This study examined the co-evolution of socio-environmental conflict and territorial transformation in Las Bambas by combining annually reconstructed conflict influence zones with land-cover data. The results show that conflict and land-system change were closely intertwined over time rather than unfolding as separate processes.
As the conflict influence area expanded from a localized setting near the mine to a corridor-based and later broader territorial configuration, the affected land system became progressively more modified by human activity. The most intense conflict phases were accompanied by visible and measurable territorial changes, including the expansion of mining-related surfaces, the growth of agricultural mosaics and urban infrastructure, and hydrological alterations in wetlands and headwater zones. These transformations did not mechanically produce conflict on their own, but they appear to have acquired greater conflictive significance when interpreted through a context of procedural exclusion, weak participation, transport-related impacts, and unfulfilled commitments.
The clustering and association-rule analyses reinforce this interpretation. Rather than reflecting a single recurring grievance, the Las Bambas trajectory was characterized by multiple conflict types that emerged, expanded, overlapped, and reappeared across successive territorial phases. At the same time, the recurrent co-occurrence of environmental complaints with governance failures and logistical grievances suggests that conflict escalation was shaped by interacting rather than isolated causes. Across these configurations, unfulfilled commitments emerged as the most persistent structural driver.
Methodologically, the dynamic polygon approach offers a replicable framework for linking conflict records with measurable land-system change. By moving beyond static administrative units or concession boundaries, the approach captures the shifting geography of dispute and connects it directly to environmental indicators. In doing so, it helps bridge qualitative conflict analysis and quantitative spatial evidence in extractive regions.
The implications extend beyond the Las Bambas case.
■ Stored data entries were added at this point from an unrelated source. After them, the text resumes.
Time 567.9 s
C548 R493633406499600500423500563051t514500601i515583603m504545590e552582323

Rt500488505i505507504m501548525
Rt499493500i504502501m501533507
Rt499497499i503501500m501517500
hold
Integrating social conflict monitoring with systematic land-cover observation could strengthen early-warning systems, improve environmental oversight, and support more adaptive and territorially informed governance strategies. Future research could refine and extend this framework by improving the spatial precision of conflict delineation, incorporating additional biophysical indicators such as water quality or vegetation productivity, and testing its applicability in other mining regions.

Author Contributions

Conceptualization, S.E. and Á.T.; methodology, S.E., R.C. and Á.T.; software, R.C. and L.S.; validation, S.E., Á.T. and L.S.; formal analysis, R.C. and L.S.; investigation, S.E. and R.C.; resources, S.E.; data curation, R.C. and L.S.; writing—original draft preparation, S.E.; writing—review and editing, S.E., R.C., Á.T. and L.S.; visualization, R.C., S.E. and L.S.; supervision, S.E. and Á.T.; project administration, S.E.; funding acquisition, S.E. All authors have read and agreed to the published version of the manuscript.

Funding

This research was supported by an internal research grant from the Vice Rectorate for Research (VRI) of Universidad del Pacífico, Lima, Peru (Project No. 3010108224).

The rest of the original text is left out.